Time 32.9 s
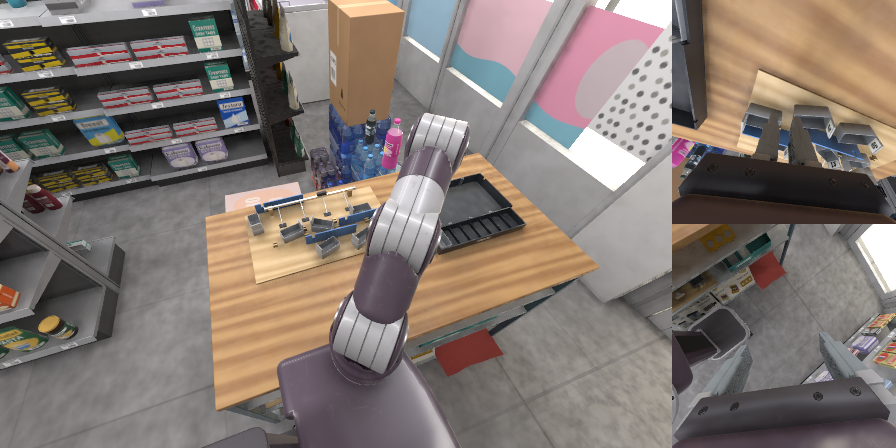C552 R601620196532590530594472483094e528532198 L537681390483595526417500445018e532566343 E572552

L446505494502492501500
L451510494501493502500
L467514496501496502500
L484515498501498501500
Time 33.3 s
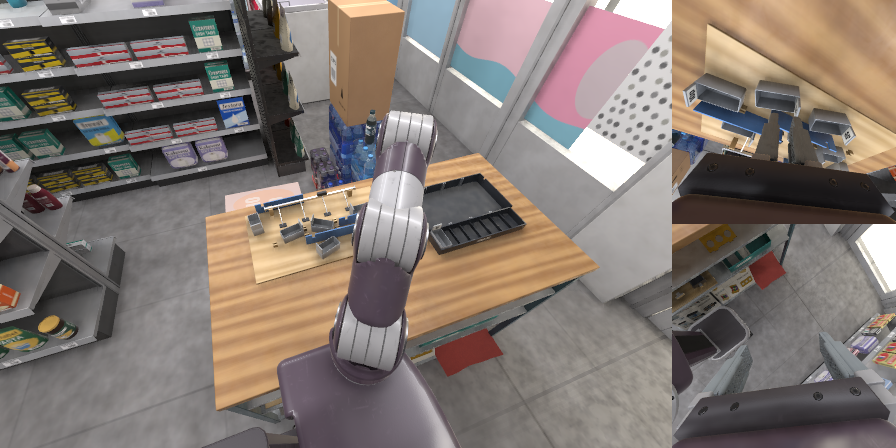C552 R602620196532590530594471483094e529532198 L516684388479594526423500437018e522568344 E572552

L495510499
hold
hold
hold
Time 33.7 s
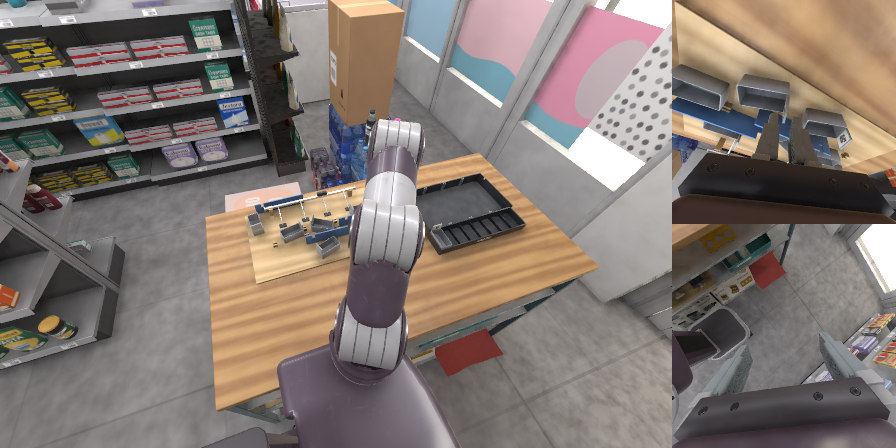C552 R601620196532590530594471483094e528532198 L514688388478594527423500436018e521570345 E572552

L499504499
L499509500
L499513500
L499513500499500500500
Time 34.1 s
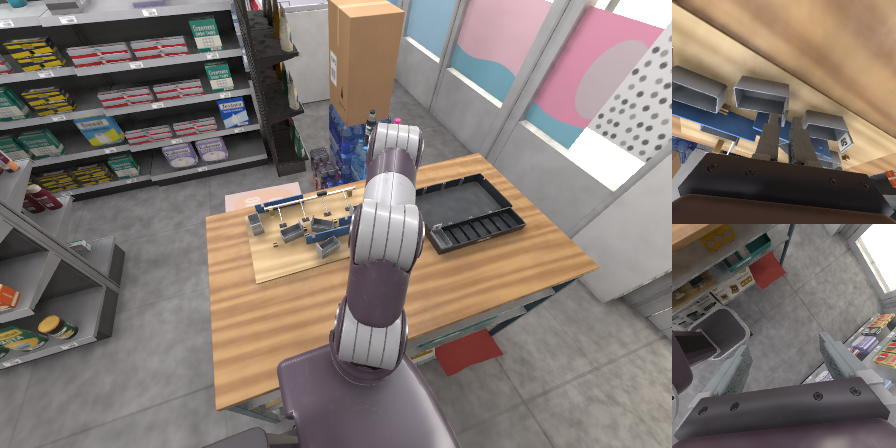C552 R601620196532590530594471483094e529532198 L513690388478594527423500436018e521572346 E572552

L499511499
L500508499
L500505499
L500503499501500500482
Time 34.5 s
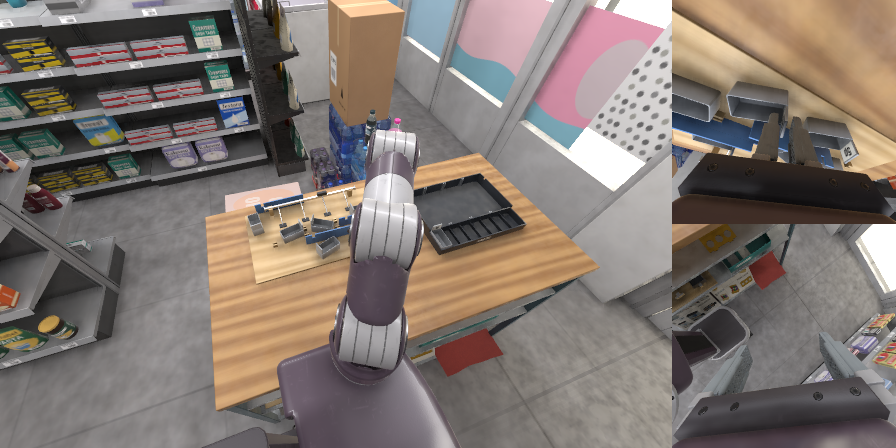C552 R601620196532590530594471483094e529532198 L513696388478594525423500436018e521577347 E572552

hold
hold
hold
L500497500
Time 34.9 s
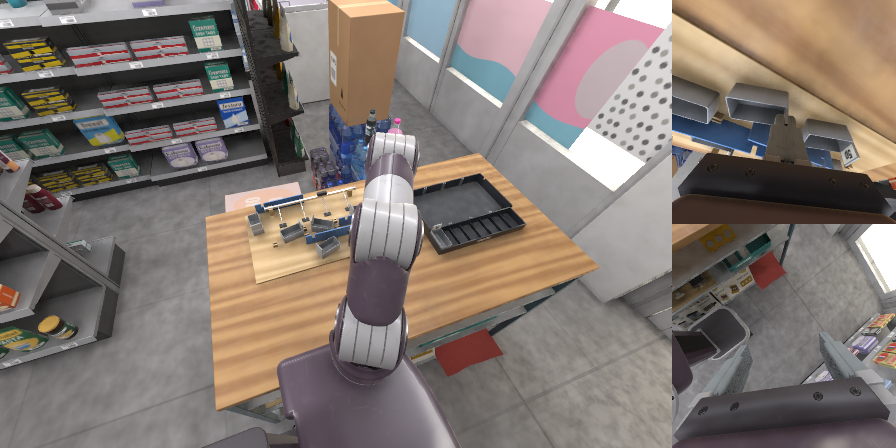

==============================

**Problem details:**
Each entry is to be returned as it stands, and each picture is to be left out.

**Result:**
Time 32.9 s
C552 R601620196532590530594472483094e528532198 L537681390483595526417500445018e532566343 E572552

L446505494502492501500
L451510494501493502500
L467514496501496502500
L484515498501498501500
Time 33.3 s
C552 R602620196532590530594471483094e529532198 L516684388479594526423500437018e522568344 E572552

L495510499
hold
hold
hold
Time 33.7 s
C552 R601620196532590530594471483094e528532198 L514688388478594527423500436018e521570345 E572552

L499504499
L499509500
L499513500
L499513500499500500500
Time 34.1 s
C552 R601620196532590530594471483094e529532198 L513690388478594527423500436018e521572346 E572552

L499511499
L500508499
L500505499
L500503499501500500482
Time 34.5 s
C552 R601620196532590530594471483094e529532198 L513696388478594525423500436018e521577347 E572552

hold
hold
hold
L500497500
Time 34.9 s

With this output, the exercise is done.